Last Updated: February 1, 2010
Very few couples reach across the table on Valentine's Day, look deeply into each other's eyes and swap credit reports. Yet, it would be fascinating to know how many relationships would be saved — or mercifully curtailed — with a thorough knowledge of each other's finances.
Even if marriage or a civil union is in the distant future, it's never too early for a serious couple to start discussing money issues. It's worthwhile for two reasons. First, it allows couples to plan for the long haul. Second, it helps both parties identify ideological and behavioral differences that can sink a relationship if they're not properly addressed.
Here's a checklist that potential live-in couples should review before they set up housekeeping. Find some time to sit down at the kitchen table and discuss the results, and if you're not sure where to go from there, enlist the help of a financial expert such as a financial planner.
Discuss how household expenses will be split. Since your relationship isn't legal, the first logical step in the money discussion is how you'll handle household expenses in light of your respective incomes. Creating a joint budget is critical. If you're setting a lifetime plan, it's definitely appropriate to discuss your respective salaries and how to budget those household expenses so you'll have savings to play with separately or jointly.
Talk about debt. The best gift a couple can give each other before they move in together is full disclosure on their respective finances. If you plan to rent an apartment or buy a home together, a poor credit history can alter plans suddenly. If one or both partners has significant student, credit, business, mortgage or other debt, those amounts need to be disclosed and both sides should address a repayment plan. Start by obtaining your most current credit reports — for your free annual series of reports, go to www.annualcreditreport.com — and not only share that information, but address how any problems or inaccuracies will be fixed.
Talk about the kids.
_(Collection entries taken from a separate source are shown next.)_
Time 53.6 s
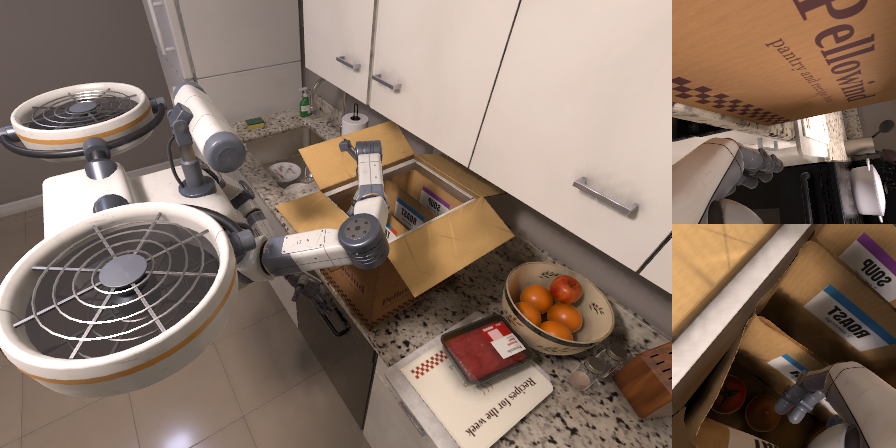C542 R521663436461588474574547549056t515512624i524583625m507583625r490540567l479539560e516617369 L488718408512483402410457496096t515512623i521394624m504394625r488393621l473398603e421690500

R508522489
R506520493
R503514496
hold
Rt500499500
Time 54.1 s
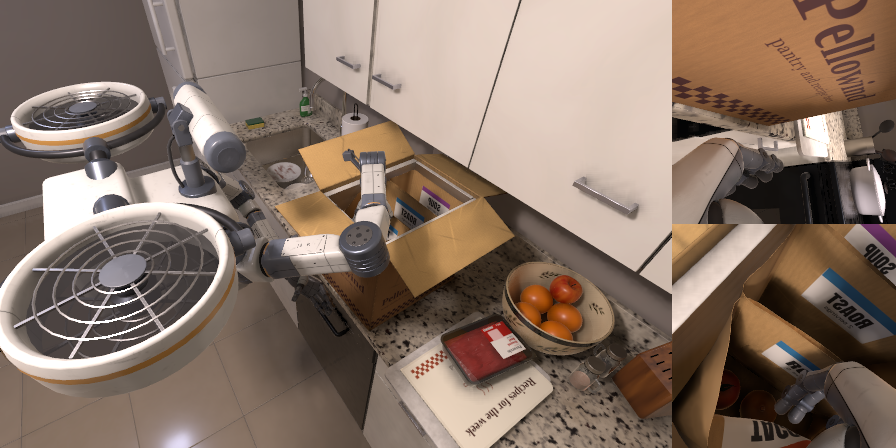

If one or the both of you are bringing children into the relationship, you'll need to cover all the emotional, logistical and money issues associated with blended families. You'll need to know how your partner's obligations will affect the household budget, and looking ahead, how they will affect your joint finances and retirement plans if you tie the knot in the future. Also, if you're both childless, have you fully discussed your plans for a family at a later date?
Discuss long-term housing plans. For now, one of you might be moving into the other's home or apartment, but is that the long-term plan? If one partner wants to live in a mansion and the other is content with a three-bedroom ranch, that's a critical difference in financial goals. Consider setting a "spending trigger" — a dollar amount over which partners need to agree on what's being spent for housing expenses.
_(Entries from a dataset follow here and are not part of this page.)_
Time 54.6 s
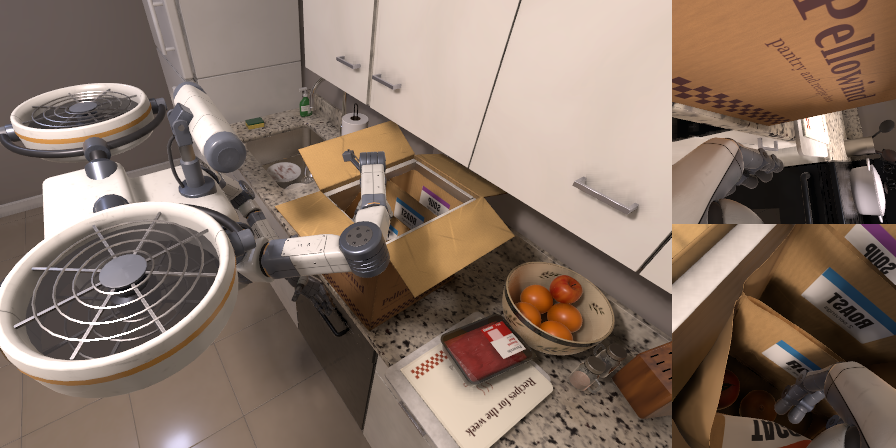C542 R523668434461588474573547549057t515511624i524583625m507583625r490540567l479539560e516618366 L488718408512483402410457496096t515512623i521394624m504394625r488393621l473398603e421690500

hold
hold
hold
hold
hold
Review each other's spending habits. They say opposites attract, but if one of you is a spender and the other's a saver — or worse, if both of you are spenders —you need to have a tough discussion about money behavior.
Check each other's bankruptcy record. You really need to know your partner's bankruptcy or default record. This will show up on your credit report if the filing was made within the last 7-10 years, but if he or she filed earlier, you really need to know when, and most important, why.
What about retirement? At whatever point in life you're entering a relationship, you need to discuss not only how set you are for retirement but what you hope your retirement will be like. Talk about assets in your 401(k) plan, Individual Retirement Account (IRA) and other investment accounts. If one or the both of you haven't taken any steps to plan for retirement, you're going to need to change that. If you vary widely in age, it's wise to ask for advice since one spouse will be retired long before the other.
What is your estate plan? It's never too early to think about the possibility that one of you might die suddenly or be incapacitated. Many people wait until they're married to get wills, durable powers of attorney, health care directives and life insurance/retirement plan beneficiaries in order. If you have a specific desire for a non-legal partner to gain custody of your children, your assets or the direction of your business, you should meet with an experienced estate attorney and tax professional now, not later and plan to discuss those goals fully with your partner.